Different industry, different priorities. Almost none of the Y2K problem was in control systems, embedded systems, or the like (a mailling list I'm on was considering creating "Certified Y2K compliant" stickers to put on our pre-electronic engine management cars. We were also considering "Warning: this automobile has not been tested for Y2K compliance" stickers to put on cars on used-car lots, but I digress). It was almost all in the financial, insurance, and government-regulatory etc areas.
But even given that, I'm not quite sure why you think waiting until your bank was suddenly in regulatory non-compliance on 1/1/2000 and starting to fix it then would have been better than spending a couple of years getting it fixed so the customers (and more importantly, the regulators) didn't notice -- the fixes had to happen in any event, the only issue was when and how panicked.
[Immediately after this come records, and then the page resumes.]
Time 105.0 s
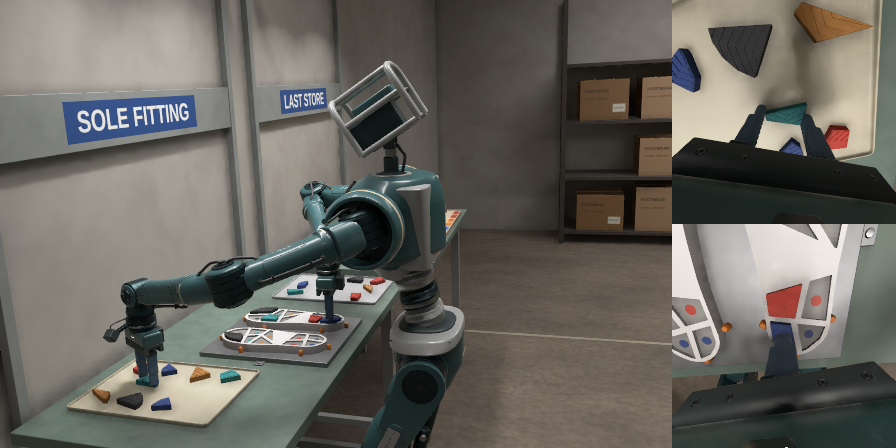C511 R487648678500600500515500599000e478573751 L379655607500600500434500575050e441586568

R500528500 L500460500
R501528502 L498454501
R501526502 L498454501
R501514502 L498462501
As for your ATM example: if you'd been the manager in charge of the software for those machines for your bank and they'd quit working on
1/1/2000, you'd have been looking for work by some time early that morning. And firing you would have been the vice-president you report to's last official act (with probably several layers of severed heads in between) as well. The only things more important than keeping uptime for customers are backup and regulatory compliance (and in banking, regulatory compliance includes backups).Nor on my machines. But (1) my machines don't have anything major on them by the standards I'm describing, and (2) everything had been fixed in advance -- which is the point.